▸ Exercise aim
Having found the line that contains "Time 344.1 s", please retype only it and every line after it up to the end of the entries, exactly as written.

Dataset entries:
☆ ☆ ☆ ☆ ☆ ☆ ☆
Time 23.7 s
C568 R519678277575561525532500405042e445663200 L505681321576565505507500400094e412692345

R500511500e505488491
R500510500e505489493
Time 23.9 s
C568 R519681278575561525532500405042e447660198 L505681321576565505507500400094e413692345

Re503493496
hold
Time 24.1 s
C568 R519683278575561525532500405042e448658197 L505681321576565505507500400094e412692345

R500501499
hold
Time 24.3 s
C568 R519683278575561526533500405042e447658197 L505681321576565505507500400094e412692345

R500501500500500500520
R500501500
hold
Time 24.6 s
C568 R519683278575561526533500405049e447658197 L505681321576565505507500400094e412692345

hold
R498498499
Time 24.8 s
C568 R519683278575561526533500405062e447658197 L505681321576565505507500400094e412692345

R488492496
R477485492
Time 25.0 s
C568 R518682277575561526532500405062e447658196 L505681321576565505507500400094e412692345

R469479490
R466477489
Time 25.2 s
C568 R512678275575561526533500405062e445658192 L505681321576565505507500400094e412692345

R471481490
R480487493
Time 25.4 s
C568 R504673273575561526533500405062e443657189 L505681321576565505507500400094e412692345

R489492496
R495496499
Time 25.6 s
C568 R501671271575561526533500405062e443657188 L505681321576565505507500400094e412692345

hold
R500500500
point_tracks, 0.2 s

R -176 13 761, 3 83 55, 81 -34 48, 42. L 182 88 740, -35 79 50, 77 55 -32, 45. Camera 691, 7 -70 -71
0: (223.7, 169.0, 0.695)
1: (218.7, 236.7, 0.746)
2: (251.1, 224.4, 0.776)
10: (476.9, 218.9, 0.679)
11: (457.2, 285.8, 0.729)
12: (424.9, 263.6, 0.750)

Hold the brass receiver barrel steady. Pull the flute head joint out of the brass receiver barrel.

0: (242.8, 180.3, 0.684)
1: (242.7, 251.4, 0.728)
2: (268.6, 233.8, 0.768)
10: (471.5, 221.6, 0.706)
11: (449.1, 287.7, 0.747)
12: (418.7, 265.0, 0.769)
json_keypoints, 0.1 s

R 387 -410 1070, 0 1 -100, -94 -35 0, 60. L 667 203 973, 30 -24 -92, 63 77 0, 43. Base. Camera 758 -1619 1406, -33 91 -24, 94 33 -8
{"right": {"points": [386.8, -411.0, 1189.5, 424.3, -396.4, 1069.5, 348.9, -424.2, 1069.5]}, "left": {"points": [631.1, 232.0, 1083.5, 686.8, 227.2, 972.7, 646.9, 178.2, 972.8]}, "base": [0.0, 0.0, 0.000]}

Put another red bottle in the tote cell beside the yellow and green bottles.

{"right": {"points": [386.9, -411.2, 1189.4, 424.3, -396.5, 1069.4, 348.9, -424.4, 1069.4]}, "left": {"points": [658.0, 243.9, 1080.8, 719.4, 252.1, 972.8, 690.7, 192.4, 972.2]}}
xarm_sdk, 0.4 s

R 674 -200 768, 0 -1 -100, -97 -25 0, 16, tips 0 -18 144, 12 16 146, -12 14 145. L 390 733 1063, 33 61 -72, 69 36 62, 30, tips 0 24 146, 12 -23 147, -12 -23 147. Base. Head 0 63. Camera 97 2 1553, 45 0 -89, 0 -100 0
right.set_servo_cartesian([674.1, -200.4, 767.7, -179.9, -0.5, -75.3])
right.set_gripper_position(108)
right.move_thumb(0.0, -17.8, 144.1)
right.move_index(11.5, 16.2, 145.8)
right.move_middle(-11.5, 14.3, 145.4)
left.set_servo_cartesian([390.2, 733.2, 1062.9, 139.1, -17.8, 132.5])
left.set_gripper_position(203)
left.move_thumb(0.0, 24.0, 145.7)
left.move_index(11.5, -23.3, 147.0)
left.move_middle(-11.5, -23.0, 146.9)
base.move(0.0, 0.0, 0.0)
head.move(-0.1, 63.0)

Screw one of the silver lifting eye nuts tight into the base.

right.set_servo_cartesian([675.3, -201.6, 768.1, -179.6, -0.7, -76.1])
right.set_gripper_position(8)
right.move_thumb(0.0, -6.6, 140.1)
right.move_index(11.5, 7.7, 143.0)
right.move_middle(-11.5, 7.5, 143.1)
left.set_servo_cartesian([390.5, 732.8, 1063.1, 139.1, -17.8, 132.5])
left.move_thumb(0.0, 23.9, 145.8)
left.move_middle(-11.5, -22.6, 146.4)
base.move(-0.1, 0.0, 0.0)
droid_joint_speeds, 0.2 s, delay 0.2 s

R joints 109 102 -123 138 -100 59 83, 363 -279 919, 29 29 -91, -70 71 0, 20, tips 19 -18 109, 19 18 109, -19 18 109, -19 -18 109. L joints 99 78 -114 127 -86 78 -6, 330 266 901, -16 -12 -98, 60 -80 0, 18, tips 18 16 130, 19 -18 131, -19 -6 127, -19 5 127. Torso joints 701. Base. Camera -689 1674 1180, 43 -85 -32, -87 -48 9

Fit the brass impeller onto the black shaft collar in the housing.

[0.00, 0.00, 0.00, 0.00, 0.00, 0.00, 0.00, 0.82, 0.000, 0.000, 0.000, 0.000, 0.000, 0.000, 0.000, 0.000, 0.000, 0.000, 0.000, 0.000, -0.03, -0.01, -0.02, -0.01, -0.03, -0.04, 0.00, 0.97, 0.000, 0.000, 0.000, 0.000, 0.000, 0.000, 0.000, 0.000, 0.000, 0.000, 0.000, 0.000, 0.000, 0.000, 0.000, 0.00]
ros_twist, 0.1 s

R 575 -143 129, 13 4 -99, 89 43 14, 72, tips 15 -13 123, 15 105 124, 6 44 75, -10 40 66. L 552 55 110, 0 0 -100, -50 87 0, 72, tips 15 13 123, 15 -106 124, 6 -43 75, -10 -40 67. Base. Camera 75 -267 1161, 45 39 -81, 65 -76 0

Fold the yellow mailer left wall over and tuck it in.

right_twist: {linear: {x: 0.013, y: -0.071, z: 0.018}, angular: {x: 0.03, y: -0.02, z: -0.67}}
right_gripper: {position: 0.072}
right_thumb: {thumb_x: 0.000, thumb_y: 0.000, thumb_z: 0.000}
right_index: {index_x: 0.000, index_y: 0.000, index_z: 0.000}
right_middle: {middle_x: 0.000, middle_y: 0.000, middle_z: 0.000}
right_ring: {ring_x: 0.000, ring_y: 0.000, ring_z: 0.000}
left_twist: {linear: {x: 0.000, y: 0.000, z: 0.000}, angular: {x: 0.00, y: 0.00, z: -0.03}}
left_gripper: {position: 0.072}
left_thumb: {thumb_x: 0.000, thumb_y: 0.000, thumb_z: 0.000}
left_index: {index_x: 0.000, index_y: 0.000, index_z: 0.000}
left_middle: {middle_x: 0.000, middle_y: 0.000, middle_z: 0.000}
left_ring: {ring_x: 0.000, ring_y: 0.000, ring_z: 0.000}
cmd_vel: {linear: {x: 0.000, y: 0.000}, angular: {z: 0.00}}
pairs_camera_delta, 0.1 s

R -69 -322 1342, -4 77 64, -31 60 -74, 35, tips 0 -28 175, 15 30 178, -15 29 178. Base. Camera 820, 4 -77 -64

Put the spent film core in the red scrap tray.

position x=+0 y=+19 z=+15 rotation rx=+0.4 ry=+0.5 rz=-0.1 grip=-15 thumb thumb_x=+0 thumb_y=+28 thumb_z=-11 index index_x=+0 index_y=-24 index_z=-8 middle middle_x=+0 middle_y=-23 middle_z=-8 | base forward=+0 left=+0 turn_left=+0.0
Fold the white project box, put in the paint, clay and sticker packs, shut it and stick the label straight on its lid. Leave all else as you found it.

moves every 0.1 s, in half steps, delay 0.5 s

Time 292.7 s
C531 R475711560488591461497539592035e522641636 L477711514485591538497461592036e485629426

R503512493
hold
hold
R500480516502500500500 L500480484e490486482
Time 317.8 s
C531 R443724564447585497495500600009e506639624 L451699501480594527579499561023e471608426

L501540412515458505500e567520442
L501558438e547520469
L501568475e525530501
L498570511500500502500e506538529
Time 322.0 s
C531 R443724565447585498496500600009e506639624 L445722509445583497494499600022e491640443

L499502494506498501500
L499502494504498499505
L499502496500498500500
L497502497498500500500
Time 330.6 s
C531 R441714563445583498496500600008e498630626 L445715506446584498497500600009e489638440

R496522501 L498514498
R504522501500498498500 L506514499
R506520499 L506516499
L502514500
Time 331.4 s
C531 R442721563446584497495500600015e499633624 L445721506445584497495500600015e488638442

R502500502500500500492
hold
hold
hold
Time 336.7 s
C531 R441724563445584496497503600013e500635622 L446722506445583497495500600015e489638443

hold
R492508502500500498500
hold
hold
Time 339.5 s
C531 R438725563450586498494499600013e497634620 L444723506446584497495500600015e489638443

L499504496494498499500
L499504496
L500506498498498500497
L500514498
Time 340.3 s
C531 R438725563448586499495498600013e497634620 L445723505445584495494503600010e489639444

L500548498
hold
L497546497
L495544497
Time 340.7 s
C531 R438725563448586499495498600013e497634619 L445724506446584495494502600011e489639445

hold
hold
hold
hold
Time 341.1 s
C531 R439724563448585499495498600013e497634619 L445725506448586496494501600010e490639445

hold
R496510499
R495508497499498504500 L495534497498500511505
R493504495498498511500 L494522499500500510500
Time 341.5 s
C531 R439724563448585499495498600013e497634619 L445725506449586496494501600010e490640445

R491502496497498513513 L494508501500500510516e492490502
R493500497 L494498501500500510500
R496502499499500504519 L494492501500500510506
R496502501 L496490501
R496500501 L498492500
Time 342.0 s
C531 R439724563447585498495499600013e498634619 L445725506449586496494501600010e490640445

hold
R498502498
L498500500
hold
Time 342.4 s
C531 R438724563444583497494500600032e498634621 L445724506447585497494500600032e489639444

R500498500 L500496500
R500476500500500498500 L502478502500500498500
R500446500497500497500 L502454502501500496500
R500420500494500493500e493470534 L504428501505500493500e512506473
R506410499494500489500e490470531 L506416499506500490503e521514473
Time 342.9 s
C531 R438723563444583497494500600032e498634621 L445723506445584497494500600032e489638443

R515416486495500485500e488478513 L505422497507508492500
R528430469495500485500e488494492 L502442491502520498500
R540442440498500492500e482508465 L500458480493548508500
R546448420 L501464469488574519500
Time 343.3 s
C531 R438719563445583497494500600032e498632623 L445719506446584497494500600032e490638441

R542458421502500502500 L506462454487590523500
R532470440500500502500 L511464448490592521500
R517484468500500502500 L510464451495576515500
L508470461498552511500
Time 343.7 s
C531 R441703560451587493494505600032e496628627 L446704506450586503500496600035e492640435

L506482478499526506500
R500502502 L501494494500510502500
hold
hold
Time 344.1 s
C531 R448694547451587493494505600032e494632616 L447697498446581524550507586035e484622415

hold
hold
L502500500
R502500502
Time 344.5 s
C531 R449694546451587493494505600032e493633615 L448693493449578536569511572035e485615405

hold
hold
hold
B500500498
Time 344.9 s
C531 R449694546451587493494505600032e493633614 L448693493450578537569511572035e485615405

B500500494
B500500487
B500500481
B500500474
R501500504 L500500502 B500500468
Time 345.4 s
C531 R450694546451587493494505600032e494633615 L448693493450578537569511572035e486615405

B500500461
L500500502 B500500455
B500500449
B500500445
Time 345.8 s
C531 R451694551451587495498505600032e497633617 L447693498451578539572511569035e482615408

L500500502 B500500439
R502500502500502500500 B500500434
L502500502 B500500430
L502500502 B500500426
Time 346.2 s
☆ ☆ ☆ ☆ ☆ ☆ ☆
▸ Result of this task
Time 344.1 s
C531 R448694547451587493494505600032e494632616 L447697498446581524550507586035e484622415

hold
hold
L502500500
R502500502
Time 344.5 s
C531 R449694546451587493494505600032e493633615 L448693493449578536569511572035e485615405

hold
hold
hold
B500500498
Time 344.9 s
C531 R449694546451587493494505600032e493633614 L448693493450578537569511572035e485615405

B500500494
B500500487
B500500481
B500500474
R501500504 L500500502 B500500468
Time 345.4 s
C531 R450694546451587493494505600032e494633615 L448693493450578537569511572035e486615405

B500500461
L500500502 B500500455
B500500449
B500500445
Time 345.8 s
C531 R451694551451587495498505600032e497633617 L447693498451578539572511569035e482615408

L500500502 B500500439
R502500502500502500500 B500500434
L502500502 B500500430
L502500502 B500500426
Time 346.2 s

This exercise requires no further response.